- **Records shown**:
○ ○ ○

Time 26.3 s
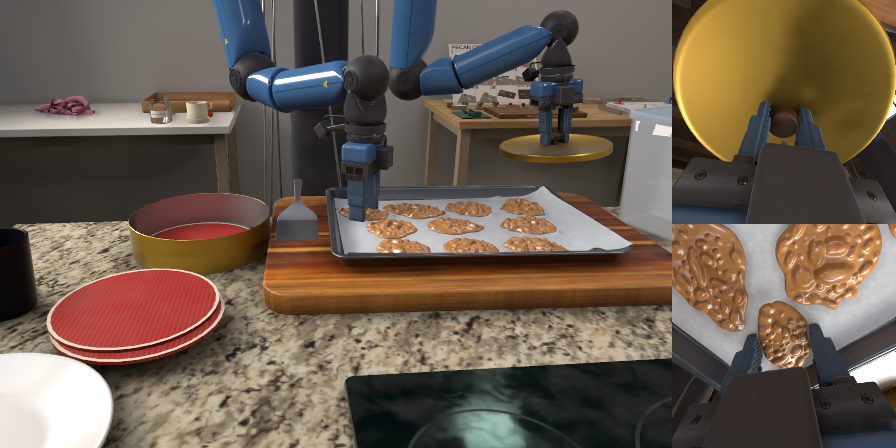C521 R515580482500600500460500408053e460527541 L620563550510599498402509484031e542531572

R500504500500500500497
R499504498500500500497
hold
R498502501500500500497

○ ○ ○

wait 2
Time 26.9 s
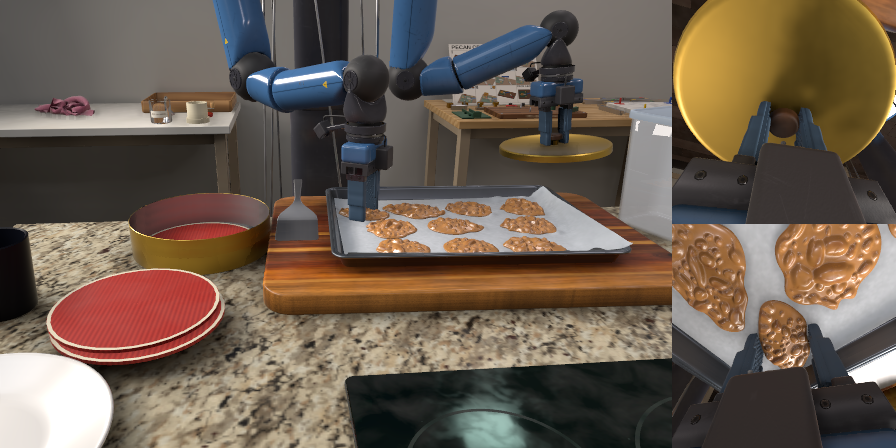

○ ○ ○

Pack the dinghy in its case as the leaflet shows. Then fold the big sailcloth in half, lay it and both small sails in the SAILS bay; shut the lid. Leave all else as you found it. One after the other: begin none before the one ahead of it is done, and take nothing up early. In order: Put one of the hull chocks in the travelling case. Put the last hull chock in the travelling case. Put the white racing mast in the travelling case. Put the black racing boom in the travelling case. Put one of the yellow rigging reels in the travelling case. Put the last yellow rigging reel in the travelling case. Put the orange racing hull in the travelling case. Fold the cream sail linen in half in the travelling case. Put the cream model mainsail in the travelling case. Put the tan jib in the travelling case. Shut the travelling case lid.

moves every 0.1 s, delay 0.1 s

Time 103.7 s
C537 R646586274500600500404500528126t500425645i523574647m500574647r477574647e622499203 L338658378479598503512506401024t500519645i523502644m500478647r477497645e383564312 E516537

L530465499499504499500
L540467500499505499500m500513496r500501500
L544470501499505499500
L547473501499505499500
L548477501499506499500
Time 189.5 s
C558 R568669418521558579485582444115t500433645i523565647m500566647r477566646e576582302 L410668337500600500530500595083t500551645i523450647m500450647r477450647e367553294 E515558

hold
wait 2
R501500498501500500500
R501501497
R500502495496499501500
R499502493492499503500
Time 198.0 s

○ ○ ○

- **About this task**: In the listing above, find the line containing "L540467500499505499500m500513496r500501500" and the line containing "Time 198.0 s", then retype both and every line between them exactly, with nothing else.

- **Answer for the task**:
L540467500499505499500m500513496r500501500
L544470501499505499500
L547473501499505499500
L548477501499506499500
Time 189.5 s
C558 R568669418521558579485582444115t500433645i523565647m500566647r477566646e576582302 L410668337500600500530500595083t500551645i523450647m500450647r477450647e367553294 E515558

hold
wait 2
R501500498501500500500
R501501497
R500502495496499501500
R499502493492499503500
Time 198.0 s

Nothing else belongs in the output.